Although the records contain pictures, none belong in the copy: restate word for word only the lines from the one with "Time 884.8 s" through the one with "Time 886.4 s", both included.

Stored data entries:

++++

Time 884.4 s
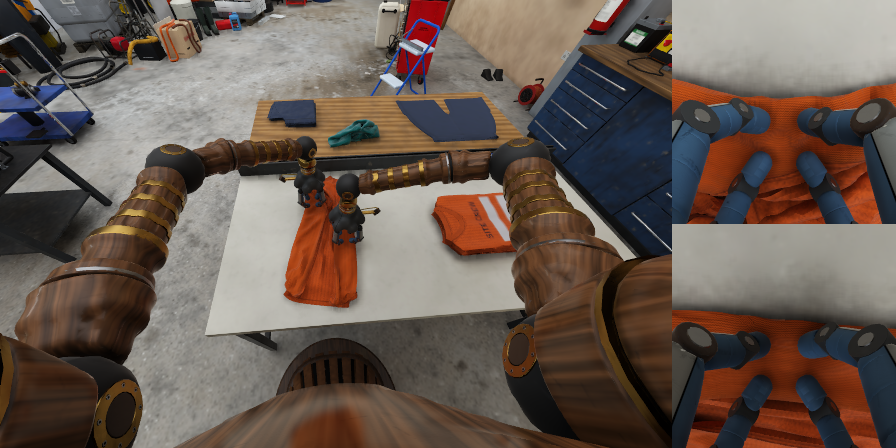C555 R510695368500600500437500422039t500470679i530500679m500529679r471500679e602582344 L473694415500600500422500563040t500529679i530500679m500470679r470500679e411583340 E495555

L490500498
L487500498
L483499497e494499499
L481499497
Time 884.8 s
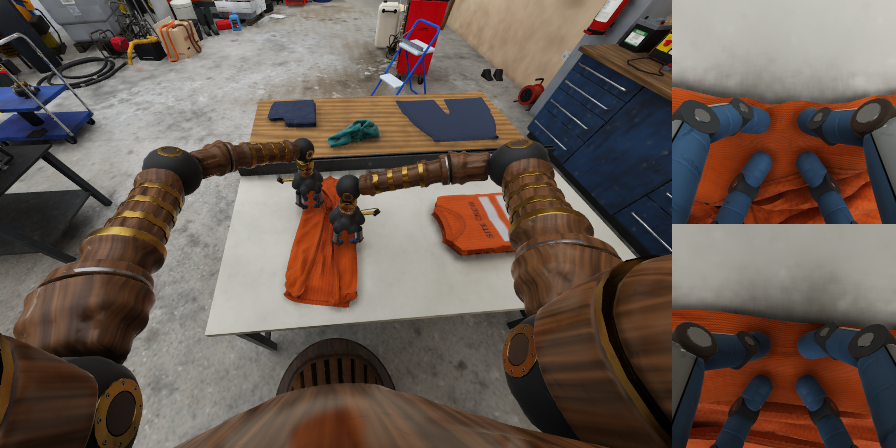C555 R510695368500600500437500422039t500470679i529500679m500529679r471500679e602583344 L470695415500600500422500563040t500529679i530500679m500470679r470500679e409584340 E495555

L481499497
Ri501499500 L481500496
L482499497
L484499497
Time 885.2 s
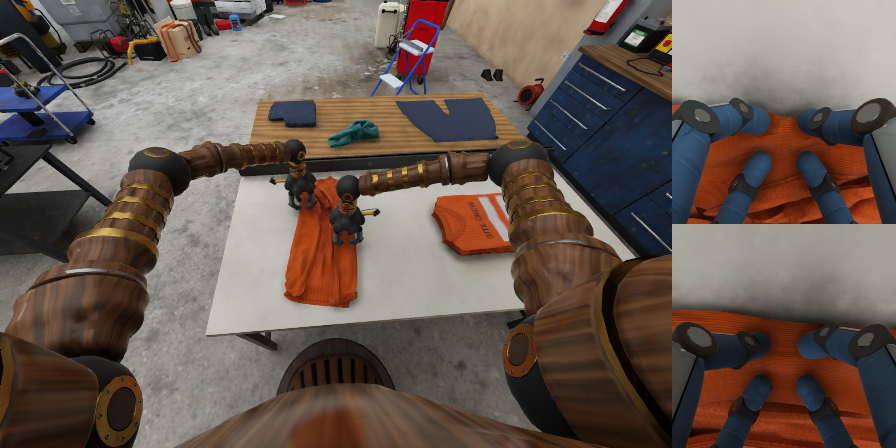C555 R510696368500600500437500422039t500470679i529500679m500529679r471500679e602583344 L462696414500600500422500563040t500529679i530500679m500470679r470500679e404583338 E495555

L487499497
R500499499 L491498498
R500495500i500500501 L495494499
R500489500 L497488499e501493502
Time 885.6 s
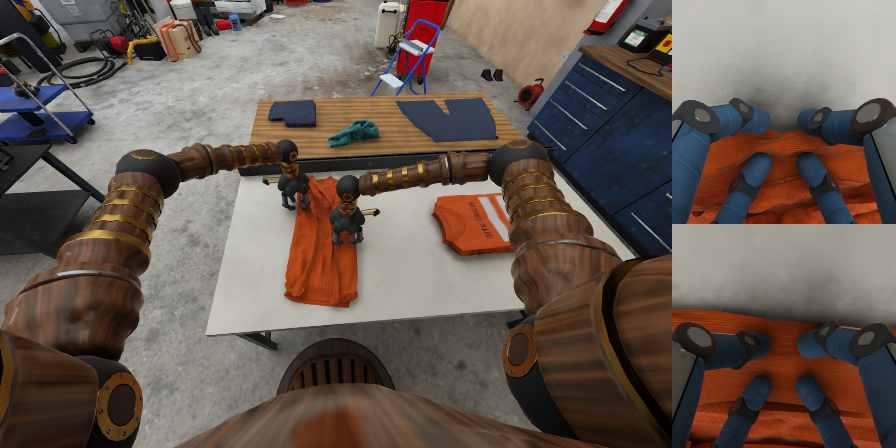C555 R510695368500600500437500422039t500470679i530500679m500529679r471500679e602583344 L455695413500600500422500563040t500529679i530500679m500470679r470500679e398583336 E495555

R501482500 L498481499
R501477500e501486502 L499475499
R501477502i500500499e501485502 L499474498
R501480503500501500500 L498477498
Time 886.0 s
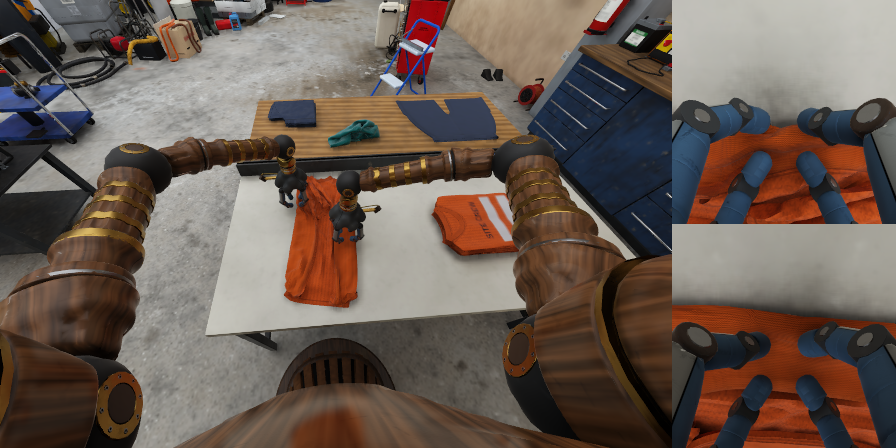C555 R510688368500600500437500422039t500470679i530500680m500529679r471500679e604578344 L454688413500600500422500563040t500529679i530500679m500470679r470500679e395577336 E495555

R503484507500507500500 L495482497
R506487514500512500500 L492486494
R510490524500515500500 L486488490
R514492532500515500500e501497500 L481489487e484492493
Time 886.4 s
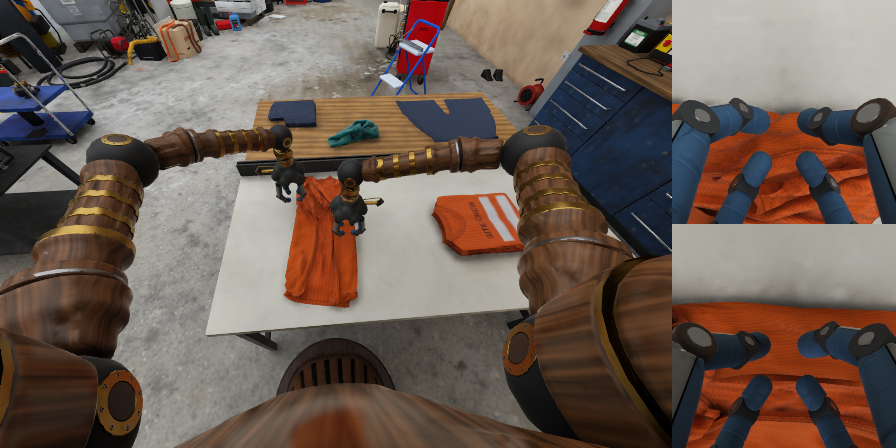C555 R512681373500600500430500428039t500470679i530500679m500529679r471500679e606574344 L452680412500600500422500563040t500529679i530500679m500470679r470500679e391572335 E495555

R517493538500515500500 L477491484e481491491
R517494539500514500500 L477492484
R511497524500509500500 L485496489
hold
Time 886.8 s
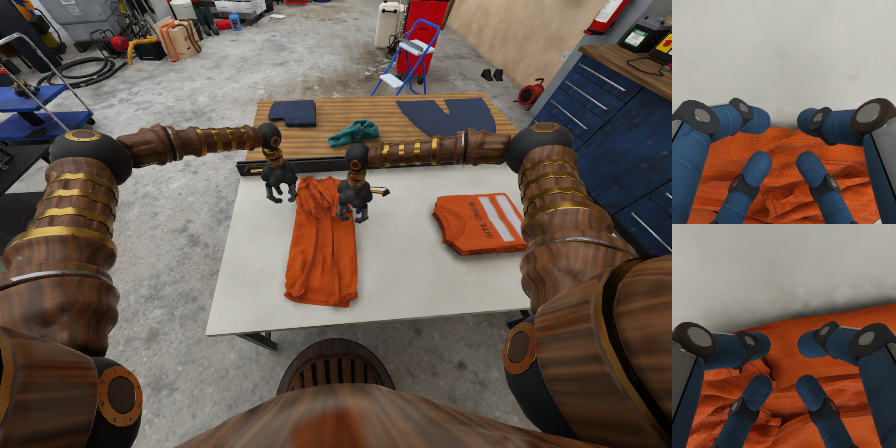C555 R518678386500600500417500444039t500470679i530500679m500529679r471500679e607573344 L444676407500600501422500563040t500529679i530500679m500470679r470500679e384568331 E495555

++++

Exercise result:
Time 884.8 s
C555 R510695368500600500437500422039t500470679i529500679m500529679r471500679e602583344 L470695415500600500422500563040t500529679i530500679m500470679r470500679e409584340 E495555

L481499497
Ri501499500 L481500496
L482499497
L484499497
Time 885.2 s
C555 R510696368500600500437500422039t500470679i529500679m500529679r471500679e602583344 L462696414500600500422500563040t500529679i530500679m500470679r470500679e404583338 E495555

L487499497
R500499499 L491498498
R500495500i500500501 L495494499
R500489500 L497488499e501493502
Time 885.6 s
C555 R510695368500600500437500422039t500470679i530500679m500529679r471500679e602583344 L455695413500600500422500563040t500529679i530500679m500470679r470500679e398583336 E495555

R501482500 L498481499
R501477500e501486502 L499475499
R501477502i500500499e501485502 L499474498
R501480503500501500500 L498477498
Time 886.0 s
C555 R510688368500600500437500422039t500470679i530500680m500529679r471500679e604578344 L454688413500600500422500563040t500529679i530500679m500470679r470500679e395577336 E495555

R503484507500507500500 L495482497
R506487514500512500500 L492486494
R510490524500515500500 L486488490
R514492532500515500500e501497500 L481489487e484492493
Time 886.4 s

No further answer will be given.